Tag: travel

  • Buenas Noches

    I missed yesterday but im back today. I had a solid day today. Just relaxing and laying around. Nothing too much going on at the moment, but im content and happy.

    I have been having really good conversations with Ms. S. Its nice to have really deep and thought provocative conversations with someone and they operate on a similar brainwave as me.

    This one is short but sweet. and I have to conquer my diet. 100%

    Trading was decent Friday. Lost one trade and won 2. We’re up on the week so thats a blessing. Next week comes the real test. but we got this.

    I love you

  • Bonjour!

    We’re really making great headway lately with consistency. I don’t have much to report. Just happy.

    I need to hit these trading numbers the next 2 weeks and I’ll be good. To god be the glory.

    And if you’re reading this, it’s a blessing because you still have a chance to do whatever your heart desires….. even if today that’s just doing nothing.

    I love you.

  • Wassup!

    Today was also a good day. And we’re at a 6 day streak on here! I really feel like I’m coming into my own and not feels great.

    Today I was hooping. Got fouled a lot but a solid day. And I got hella shots up after and did well. I’m pretty sure my shot is com in g back full force. And I’m pleased. Nothing like just hitting jumpers in a gym. Filled or empty.

    Trading kinda pissed me off. I should have held a trade that followed my rules yesterday. I sold and then it took off today for a nice chunk of change. I have to have faith in myself. 3 more trades. The past is the past. Nothing more or less. Lock in. You got this.

    I been talking to S lately. She is a super dope person and we’re starting to have some pretty deep, thought provoking conversations. That’s really all a nigga wants. To be able to think and understand how others think. And grow mentally. It could all be so simple. But I’m grateful for all that. 🙏🏾🙏🏾🙏🏾

    See you tomorrow.

    I love you.

    Oh and shoutout to Mrs.

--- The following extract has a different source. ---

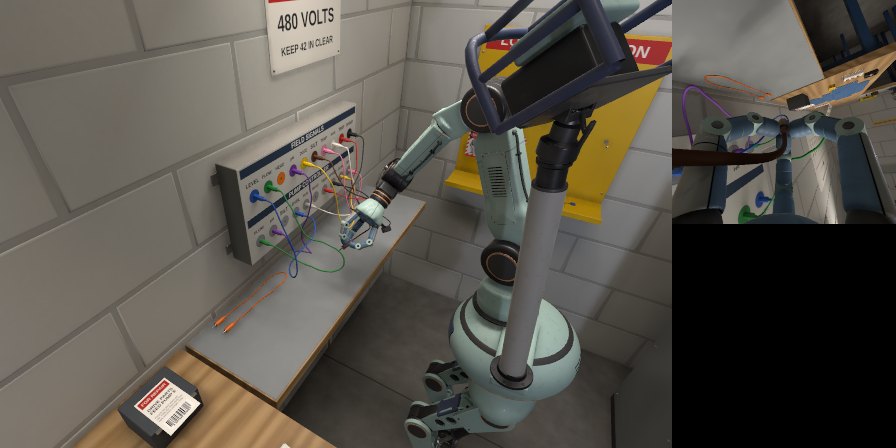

Jackson. She was the realest teacher of all time.

  • Im on fire. I can feel it.

    I’ve officially arrived. Thank God.

    Today I hit a breakthrough. I was cleaning up in the kitchen (arguing with myself about if I really like results or praise). When it dawned on me. Everything is looking up in my life. My trading couldn’t be clearer, my patience is at an all time high. My mind is clear, my emotions are better. Im maturing, having difficult conversations sooner with myself and others. I haven’t had sex in 3 months and change (a positive). My bank account is healthier than it’s been in years (still much work to do). My clothes are near an all time high ( I don’t really need much). Im as confident as ever, and the world is looking smaller and smaller. I pray more than I have in a long time and im very grateful on a day to day basis. Im genuinely happy. So what’s the next step?

    MY DIET!!!!! OHHHHHHHH HOW COULDN’T I SEE IT!!!!!!!!!

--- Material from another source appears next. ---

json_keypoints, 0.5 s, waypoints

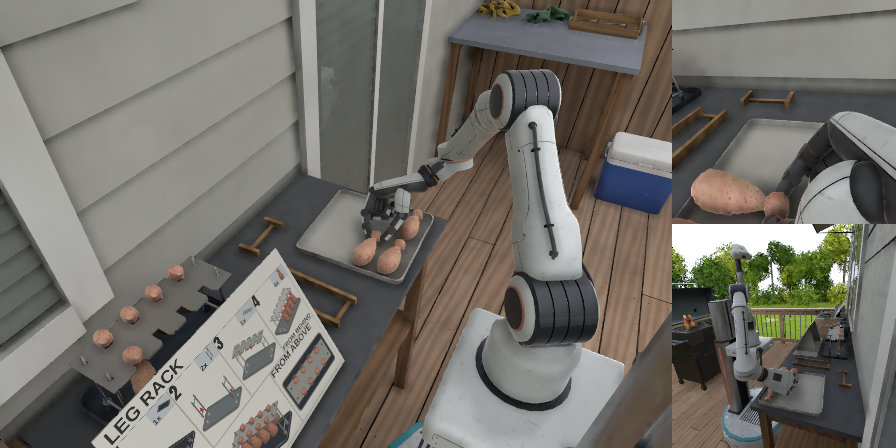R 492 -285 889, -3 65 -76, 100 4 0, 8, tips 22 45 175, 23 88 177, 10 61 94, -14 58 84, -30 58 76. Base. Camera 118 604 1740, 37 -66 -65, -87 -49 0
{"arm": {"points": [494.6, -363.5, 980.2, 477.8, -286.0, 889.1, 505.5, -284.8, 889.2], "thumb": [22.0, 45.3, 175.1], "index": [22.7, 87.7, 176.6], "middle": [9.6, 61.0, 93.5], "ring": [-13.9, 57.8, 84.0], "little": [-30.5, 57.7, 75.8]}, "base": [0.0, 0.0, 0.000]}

    Keeping me from greatness. Killing my drive and my body. Creating health issues. Fogging my mind. and whatever else negative thing you can think of.

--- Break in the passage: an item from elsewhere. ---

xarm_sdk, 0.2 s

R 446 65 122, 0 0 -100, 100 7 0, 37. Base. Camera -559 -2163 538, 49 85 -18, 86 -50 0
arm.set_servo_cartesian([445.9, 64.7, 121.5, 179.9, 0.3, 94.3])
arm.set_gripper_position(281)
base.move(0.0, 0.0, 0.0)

    I realized (at least to me) there is being rich, and being wealthy. The main difference to me? All wealthy people look different. They all have that super clean skin and are usually in good shape. Why? because of what they eat. Ive been missing one of the main pillars all along. My mf’in diet. The day I can control my diet, is the day I get the keys to the castle. What you eat is as important as what you consume mentally. The root of my impulsiveness is my mf diet. All problems originate in the gut, including mental.

    I gotta do better. I will do better.

    I understand and now im on it. No more issues, just solutions. I already started today with my first meal. Not only was it healthy, it was a small portion. I don’t need to eat substantial sizes anymore.

    Im excited. The next chapter starts now.

    I love you x5

  • Death and all His friends

    I’m headed to visit this guy that’s in hospice right now (obviously I’m not driving). It has my mind thinking about my legacy and what God will remember me for doing. Currently it’s not that hot a memory so let’s change that.

    Trading has been decent today. I was all over the place and still being scary. I’m glad I did that on the topstep and not Webull. But regardless set a SL in profit and let the good times roll. You got this.

    Sweets. Sweets. Sweets. I have to curb my appetite this week. I want a flat stomach by the time I leave again in late Feb or early march. Hold the line for a month and a half. That’s it. Life will be complete different. Looking forward to the update.

    And so I’m on another writing streak. Which I’m proud of. Becoming more consistent in the different walks in my life. And I ran for a little bit this morning. I’m going to start running at least 2x a week for cardio. Start with a mile or 2 and then increase. Little by little. You got this.

    Deleted hinge today. I be lusting wayyyyy too fucking much. That shit has to die too. At least for the guy I want to show up, to show up. If you must, at least get in a relationship first and just live in her lol. Ce la vie. it’s time for you to be a husband and no a ho anymore. Shits played out.

    Life has really looked up amazing since last summer. Ima get another boost like that one, this summer. 10x type shit.

    Enjoy every day. Pay attention to the little things. Take no credit for the big things.

    Lead by example. Word is bond.

    I love you.

  • Hola? Como Estas??

    Today has been a good day. I ended up doing a little cardio, going grocery shopping, did laundry, studied a little, and watched some football games.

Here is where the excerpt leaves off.